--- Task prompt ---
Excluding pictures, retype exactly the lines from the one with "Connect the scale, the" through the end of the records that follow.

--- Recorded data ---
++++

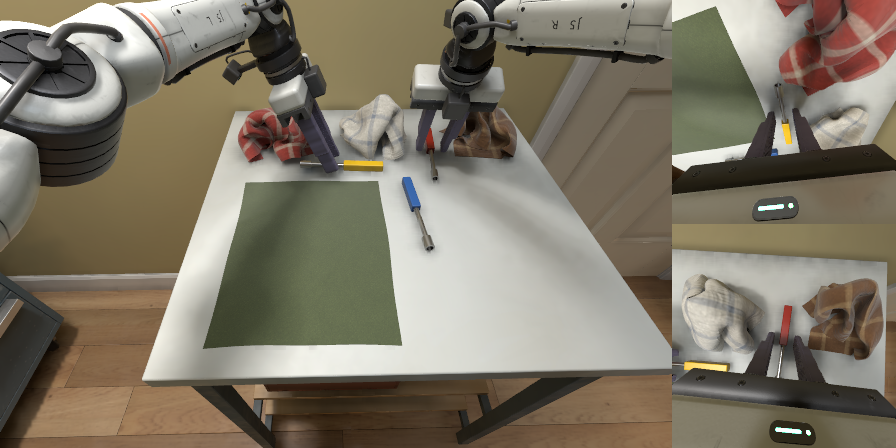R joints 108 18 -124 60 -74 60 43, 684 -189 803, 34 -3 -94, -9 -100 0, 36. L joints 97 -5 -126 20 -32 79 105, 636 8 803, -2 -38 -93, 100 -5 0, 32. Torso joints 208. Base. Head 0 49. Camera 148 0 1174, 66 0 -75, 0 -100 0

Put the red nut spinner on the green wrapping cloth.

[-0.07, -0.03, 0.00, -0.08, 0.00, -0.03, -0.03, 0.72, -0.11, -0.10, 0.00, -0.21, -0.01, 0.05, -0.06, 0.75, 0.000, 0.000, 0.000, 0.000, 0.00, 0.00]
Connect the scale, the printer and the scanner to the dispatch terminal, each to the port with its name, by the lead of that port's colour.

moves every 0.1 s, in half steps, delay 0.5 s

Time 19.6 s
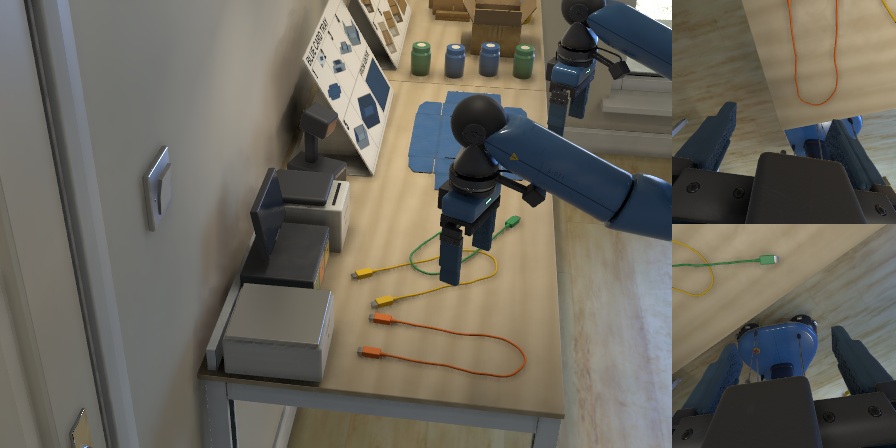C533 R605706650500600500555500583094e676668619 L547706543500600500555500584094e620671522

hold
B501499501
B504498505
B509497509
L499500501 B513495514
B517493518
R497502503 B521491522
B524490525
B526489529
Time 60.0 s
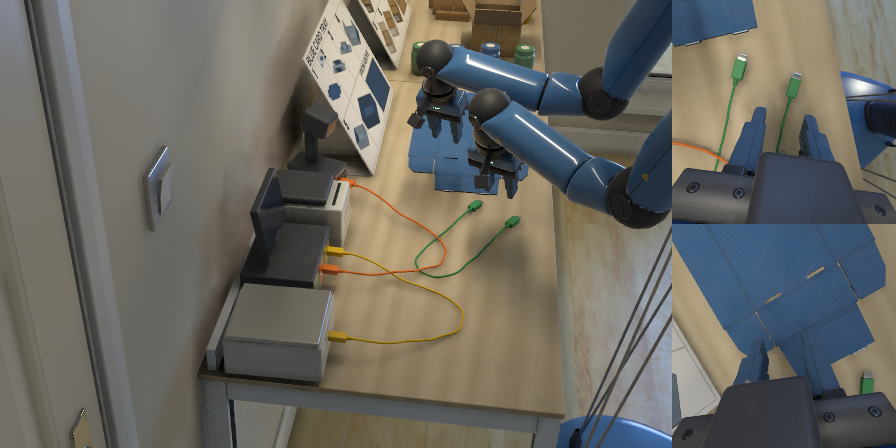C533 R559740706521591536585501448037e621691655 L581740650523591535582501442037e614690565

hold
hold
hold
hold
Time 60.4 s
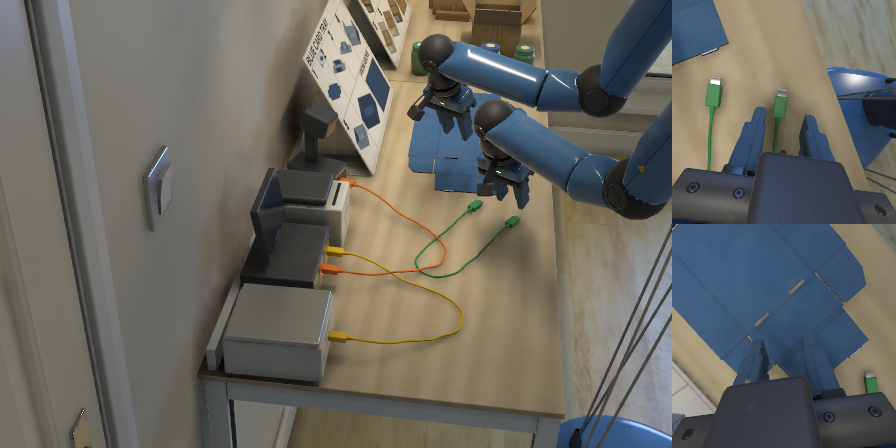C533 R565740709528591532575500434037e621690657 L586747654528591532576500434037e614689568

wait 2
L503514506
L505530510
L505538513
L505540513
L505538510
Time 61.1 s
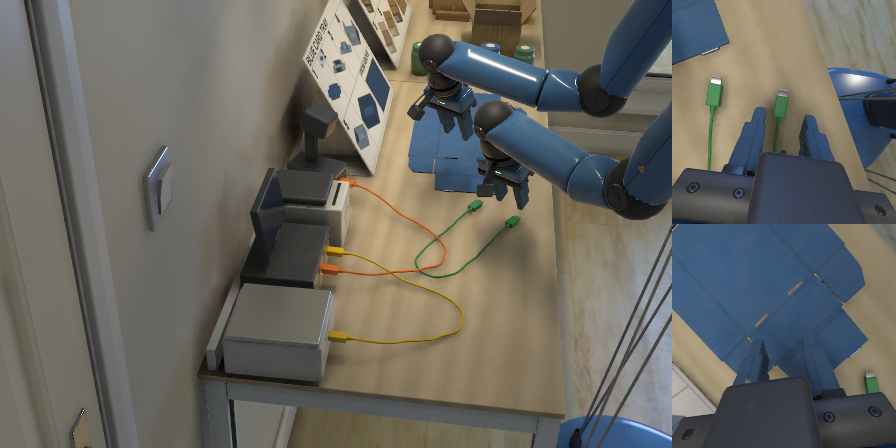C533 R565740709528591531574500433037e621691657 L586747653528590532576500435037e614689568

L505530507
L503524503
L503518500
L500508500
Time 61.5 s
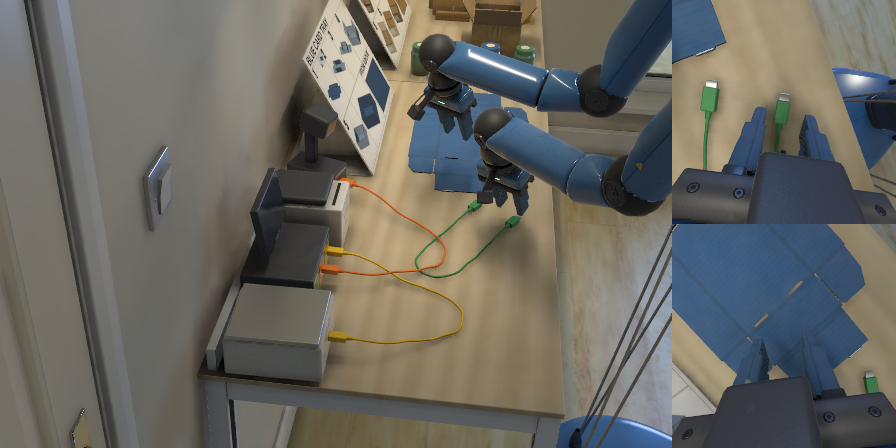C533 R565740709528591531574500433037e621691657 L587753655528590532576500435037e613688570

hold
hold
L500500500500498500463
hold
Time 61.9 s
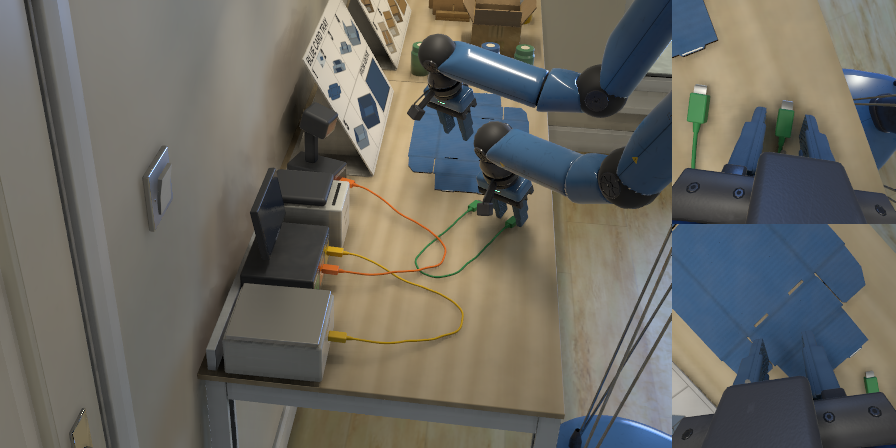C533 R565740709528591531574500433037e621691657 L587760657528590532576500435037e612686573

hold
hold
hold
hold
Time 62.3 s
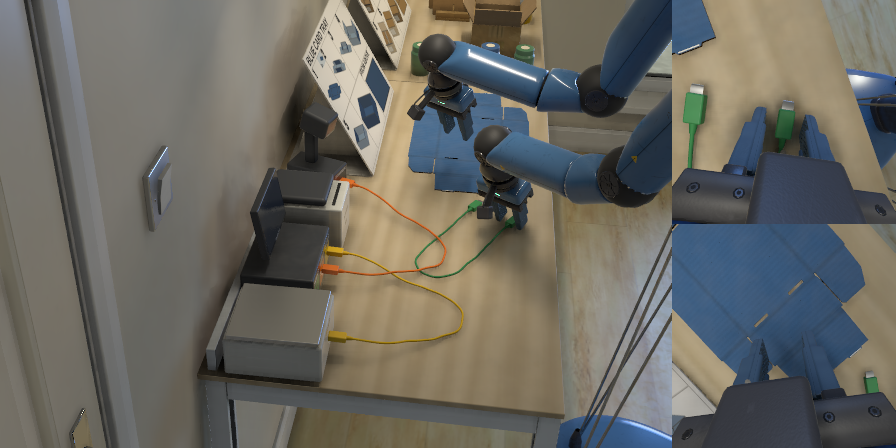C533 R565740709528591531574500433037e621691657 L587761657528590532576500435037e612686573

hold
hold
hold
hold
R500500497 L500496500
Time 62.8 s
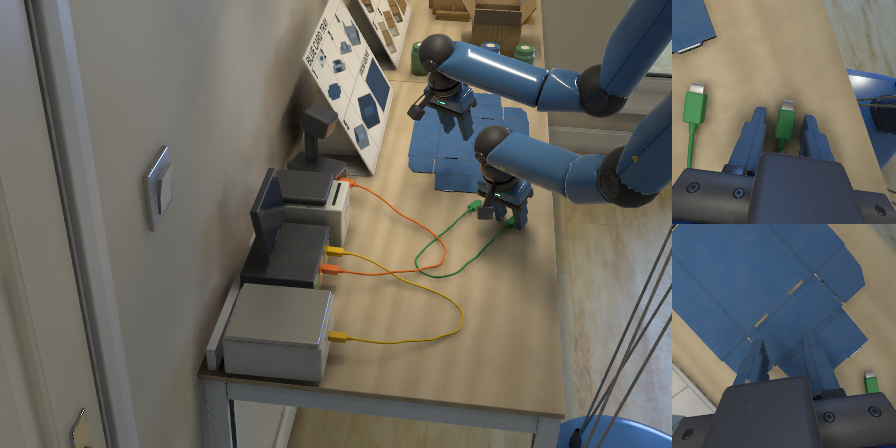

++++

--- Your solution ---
Connect the scale, the printer and the scanner to the dispatch terminal, each to the port with its name, by the lead of that port's colour.

moves every 0.1 s, in half steps, delay 0.5 s

Time 19.6 s
C533 R605706650500600500555500583094e676668619 L547706543500600500555500584094e620671522

hold
B501499501
B504498505
B509497509
L499500501 B513495514
B517493518
R497502503 B521491522
B524490525
B526489529
Time 60.0 s
C533 R559740706521591536585501448037e621691655 L581740650523591535582501442037e614690565

hold
hold
hold
hold
Time 60.4 s
C533 R565740709528591532575500434037e621690657 L586747654528591532576500434037e614689568

wait 2
L503514506
L505530510
L505538513
L505540513
L505538510
Time 61.1 s
C533 R565740709528591531574500433037e621691657 L586747653528590532576500435037e614689568

L505530507
L503524503
L503518500
L500508500
Time 61.5 s
C533 R565740709528591531574500433037e621691657 L587753655528590532576500435037e613688570

hold
hold
L500500500500498500463
hold
Time 61.9 s
C533 R565740709528591531574500433037e621691657 L587760657528590532576500435037e612686573

hold
hold
hold
hold
Time 62.3 s
C533 R565740709528591531574500433037e621691657 L587761657528590532576500435037e612686573

hold
hold
hold
hold
R500500497 L500496500
Time 62.8 s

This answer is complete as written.